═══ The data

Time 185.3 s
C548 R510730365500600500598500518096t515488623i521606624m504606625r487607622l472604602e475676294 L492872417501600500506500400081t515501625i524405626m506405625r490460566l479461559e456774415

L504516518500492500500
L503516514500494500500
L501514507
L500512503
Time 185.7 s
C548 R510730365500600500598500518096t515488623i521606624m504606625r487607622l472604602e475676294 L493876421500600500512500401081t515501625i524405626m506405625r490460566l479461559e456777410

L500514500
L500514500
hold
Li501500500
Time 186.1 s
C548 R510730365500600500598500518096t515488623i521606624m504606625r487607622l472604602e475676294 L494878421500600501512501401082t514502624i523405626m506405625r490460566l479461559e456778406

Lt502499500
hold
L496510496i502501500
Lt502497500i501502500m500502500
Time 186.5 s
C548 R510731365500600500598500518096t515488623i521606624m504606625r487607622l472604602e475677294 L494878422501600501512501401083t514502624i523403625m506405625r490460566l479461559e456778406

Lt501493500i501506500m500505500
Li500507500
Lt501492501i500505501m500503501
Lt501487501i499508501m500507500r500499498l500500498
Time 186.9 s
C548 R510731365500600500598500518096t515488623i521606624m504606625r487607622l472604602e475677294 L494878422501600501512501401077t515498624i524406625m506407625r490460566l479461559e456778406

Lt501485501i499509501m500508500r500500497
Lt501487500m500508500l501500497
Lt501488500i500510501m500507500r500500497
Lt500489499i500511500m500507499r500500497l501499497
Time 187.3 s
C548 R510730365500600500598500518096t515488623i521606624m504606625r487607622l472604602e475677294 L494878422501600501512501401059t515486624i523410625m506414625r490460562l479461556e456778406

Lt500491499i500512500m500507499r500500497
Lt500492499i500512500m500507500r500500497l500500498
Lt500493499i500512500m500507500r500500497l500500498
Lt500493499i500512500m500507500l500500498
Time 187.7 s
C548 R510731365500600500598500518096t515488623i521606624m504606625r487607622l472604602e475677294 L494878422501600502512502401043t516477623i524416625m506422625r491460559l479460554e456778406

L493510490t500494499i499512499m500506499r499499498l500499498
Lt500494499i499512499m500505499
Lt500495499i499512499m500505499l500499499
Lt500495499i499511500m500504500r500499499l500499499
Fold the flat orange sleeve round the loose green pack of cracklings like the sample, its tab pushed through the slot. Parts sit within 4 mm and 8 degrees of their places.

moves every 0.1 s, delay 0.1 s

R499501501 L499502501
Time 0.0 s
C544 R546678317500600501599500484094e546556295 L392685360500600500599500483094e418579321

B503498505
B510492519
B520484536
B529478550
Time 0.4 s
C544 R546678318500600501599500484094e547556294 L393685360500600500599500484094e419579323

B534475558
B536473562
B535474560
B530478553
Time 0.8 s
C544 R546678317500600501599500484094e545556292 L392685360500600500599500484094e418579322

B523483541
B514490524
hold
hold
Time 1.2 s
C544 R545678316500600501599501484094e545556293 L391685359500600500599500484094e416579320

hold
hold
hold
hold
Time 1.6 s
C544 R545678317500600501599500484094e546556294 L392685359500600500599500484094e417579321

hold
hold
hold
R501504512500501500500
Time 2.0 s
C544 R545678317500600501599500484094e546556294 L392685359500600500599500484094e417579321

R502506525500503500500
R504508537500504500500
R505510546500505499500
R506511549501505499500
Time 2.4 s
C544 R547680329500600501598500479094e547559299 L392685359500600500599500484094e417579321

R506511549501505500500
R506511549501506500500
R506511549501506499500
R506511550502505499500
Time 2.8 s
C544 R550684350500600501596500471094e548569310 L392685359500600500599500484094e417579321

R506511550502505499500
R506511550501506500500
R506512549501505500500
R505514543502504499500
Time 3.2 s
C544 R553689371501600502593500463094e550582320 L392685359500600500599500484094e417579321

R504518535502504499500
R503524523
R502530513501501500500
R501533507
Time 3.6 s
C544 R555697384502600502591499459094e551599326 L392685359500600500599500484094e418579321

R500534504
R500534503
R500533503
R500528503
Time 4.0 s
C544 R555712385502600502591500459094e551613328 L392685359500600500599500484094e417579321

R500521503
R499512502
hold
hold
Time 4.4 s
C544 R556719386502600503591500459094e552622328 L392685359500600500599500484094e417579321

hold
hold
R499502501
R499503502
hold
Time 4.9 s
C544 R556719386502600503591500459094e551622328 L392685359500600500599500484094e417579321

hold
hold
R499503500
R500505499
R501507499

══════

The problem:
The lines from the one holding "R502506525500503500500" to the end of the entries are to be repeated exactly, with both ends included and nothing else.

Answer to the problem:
R502506525500503500500
R504508537500504500500
R505510546500505499500
R506511549501505499500
Time 2.4 s
C544 R547680329500600501598500479094e547559299 L392685359500600500599500484094e417579321

R506511549501505500500
R506511549501506500500
R506511549501506499500
R506511550502505499500
Time 2.8 s
C544 R550684350500600501596500471094e548569310 L392685359500600500599500484094e417579321

R506511550502505499500
R506511550501506500500
R506512549501505500500
R505514543502504499500
Time 3.2 s
C544 R553689371501600502593500463094e550582320 L392685359500600500599500484094e417579321

R504518535502504499500
R503524523
R502530513501501500500
R501533507
Time 3.6 s
C544 R555697384502600502591499459094e551599326 L392685359500600500599500484094e418579321

R500534504
R500534503
R500533503
R500528503
Time 4.0 s
C544 R555712385502600502591500459094e551613328 L392685359500600500599500484094e417579321

R500521503
R499512502
hold
hold
Time 4.4 s
C544 R556719386502600503591500459094e552622328 L392685359500600500599500484094e417579321

hold
hold
R499502501
R499503502
hold
Time 4.9 s
C544 R556719386502600503591500459094e551622328 L392685359500600500599500484094e417579321

hold
hold
R499503500
R500505499
R501507499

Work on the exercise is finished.